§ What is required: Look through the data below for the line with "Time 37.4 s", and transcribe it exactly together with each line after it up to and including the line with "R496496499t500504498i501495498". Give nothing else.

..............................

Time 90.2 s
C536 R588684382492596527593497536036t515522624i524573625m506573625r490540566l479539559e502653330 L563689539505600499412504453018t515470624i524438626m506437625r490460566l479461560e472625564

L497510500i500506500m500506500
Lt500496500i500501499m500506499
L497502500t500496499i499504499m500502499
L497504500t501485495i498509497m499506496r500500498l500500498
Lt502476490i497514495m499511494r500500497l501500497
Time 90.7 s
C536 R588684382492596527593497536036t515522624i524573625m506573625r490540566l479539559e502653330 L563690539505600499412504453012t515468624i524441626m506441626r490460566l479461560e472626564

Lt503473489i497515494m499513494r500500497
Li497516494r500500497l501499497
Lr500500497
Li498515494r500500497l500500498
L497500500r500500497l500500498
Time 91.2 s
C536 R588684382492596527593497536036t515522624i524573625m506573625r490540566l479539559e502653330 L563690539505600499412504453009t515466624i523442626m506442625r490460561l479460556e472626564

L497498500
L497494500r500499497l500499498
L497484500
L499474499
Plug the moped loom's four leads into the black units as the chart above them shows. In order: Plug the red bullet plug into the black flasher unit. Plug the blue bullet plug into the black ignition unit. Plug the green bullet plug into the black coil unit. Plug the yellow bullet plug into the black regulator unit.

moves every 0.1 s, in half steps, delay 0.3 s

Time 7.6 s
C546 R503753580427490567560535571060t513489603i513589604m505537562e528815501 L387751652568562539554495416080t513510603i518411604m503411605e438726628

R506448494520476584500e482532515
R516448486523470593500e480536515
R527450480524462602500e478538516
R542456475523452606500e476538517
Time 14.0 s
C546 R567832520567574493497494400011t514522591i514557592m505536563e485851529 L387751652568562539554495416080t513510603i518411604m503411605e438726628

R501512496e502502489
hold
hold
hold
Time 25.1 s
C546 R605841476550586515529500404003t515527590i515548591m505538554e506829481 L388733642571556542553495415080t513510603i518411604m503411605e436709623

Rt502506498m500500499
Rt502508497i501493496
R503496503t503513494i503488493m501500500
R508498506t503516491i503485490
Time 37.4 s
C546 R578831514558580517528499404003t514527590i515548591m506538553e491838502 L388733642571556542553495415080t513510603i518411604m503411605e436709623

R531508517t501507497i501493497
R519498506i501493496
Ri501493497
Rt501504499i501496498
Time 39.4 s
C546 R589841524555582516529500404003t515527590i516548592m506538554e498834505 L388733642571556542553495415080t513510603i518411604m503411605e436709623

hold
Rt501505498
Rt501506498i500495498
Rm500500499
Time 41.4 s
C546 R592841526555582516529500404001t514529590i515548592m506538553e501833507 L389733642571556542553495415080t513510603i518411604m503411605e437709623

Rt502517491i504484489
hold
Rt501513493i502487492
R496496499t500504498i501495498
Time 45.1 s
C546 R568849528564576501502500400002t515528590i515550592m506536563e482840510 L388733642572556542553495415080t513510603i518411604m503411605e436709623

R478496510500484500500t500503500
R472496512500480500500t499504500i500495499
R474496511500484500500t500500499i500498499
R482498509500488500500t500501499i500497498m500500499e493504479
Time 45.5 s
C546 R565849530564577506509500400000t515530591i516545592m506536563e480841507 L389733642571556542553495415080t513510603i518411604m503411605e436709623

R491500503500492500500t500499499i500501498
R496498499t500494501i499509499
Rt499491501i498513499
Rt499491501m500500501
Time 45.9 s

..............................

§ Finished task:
Time 37.4 s
C546 R578831514558580517528499404003t514527590i515548591m506538553e491838502 L388733642571556542553495415080t513510603i518411604m503411605e436709623

R531508517t501507497i501493497
R519498506i501493496
Ri501493497
Rt501504499i501496498
Time 39.4 s
C546 R589841524555582516529500404003t515527590i516548592m506538554e498834505 L388733642571556542553495415080t513510603i518411604m503411605e436709623

hold
Rt501505498
Rt501506498i500495498
Rm500500499
Time 41.4 s
C546 R592841526555582516529500404001t514529590i515548592m506538553e501833507 L389733642571556542553495415080t513510603i518411604m503411605e437709623

Rt502517491i504484489
hold
Rt501513493i502487492
R496496499t500504498i501495498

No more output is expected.